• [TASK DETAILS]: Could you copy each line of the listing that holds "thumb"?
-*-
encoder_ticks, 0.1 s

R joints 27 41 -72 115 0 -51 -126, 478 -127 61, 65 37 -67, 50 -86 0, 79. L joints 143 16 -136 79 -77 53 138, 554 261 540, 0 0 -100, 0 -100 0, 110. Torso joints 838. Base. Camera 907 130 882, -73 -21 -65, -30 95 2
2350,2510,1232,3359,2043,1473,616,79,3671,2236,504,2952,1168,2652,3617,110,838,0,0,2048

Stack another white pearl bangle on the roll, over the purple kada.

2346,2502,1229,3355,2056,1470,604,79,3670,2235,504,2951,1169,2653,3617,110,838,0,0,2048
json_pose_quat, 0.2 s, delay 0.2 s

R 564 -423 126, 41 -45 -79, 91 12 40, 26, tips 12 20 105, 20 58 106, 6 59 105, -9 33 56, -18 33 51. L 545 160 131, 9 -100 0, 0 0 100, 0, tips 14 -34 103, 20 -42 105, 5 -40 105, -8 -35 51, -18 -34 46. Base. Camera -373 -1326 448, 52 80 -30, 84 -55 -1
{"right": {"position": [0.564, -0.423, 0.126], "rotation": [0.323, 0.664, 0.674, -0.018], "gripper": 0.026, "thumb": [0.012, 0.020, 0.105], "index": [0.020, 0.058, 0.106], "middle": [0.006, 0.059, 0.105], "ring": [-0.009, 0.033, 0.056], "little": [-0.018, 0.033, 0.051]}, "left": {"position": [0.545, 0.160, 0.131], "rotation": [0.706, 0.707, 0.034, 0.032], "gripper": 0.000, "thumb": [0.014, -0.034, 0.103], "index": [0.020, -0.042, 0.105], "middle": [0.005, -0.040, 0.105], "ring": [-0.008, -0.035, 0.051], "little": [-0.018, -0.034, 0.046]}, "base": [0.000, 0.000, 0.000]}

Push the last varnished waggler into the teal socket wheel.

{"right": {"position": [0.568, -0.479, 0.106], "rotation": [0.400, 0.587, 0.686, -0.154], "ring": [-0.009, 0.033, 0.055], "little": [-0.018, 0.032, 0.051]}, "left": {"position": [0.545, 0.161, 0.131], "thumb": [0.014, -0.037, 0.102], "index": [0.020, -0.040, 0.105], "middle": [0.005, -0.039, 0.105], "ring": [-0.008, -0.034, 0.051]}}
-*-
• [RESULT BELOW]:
{"right": {"position": [0.564, -0.423, 0.126], "rotation": [0.323, 0.664, 0.674, -0.018], "gripper": 0.026, "thumb": [0.012, 0.020, 0.105], "index": [0.020, 0.058, 0.106], "middle": [0.006, 0.059, 0.105], "ring": [-0.009, 0.033, 0.056], "little": [-0.018, 0.033, 0.051]}, "left": {"position": [0.545, 0.160, 0.131], "rotation": [0.706, 0.707, 0.034, 0.032], "gripper": 0.000, "thumb": [0.014, -0.034, 0.103], "index": [0.020, -0.042, 0.105], "middle": [0.005, -0.040, 0.105], "ring": [-0.008, -0.035, 0.051], "little": [-0.018, -0.034, 0.046]}, "base": [0.000, 0.000, 0.000]}
{"right": {"position": [0.568, -0.479, 0.106], "rotation": [0.400, 0.587, 0.686, -0.154], "ring": [-0.009, 0.033, 0.055], "little": [-0.018, 0.032, 0.051]}, "left": {"position": [0.545, 0.161, 0.131], "thumb": [0.014, -0.037, 0.102], "index": [0.020, -0.040, 0.105], "middle": [0.005, -0.039, 0.105], "ring": [-0.008, -0.034, 0.051]}}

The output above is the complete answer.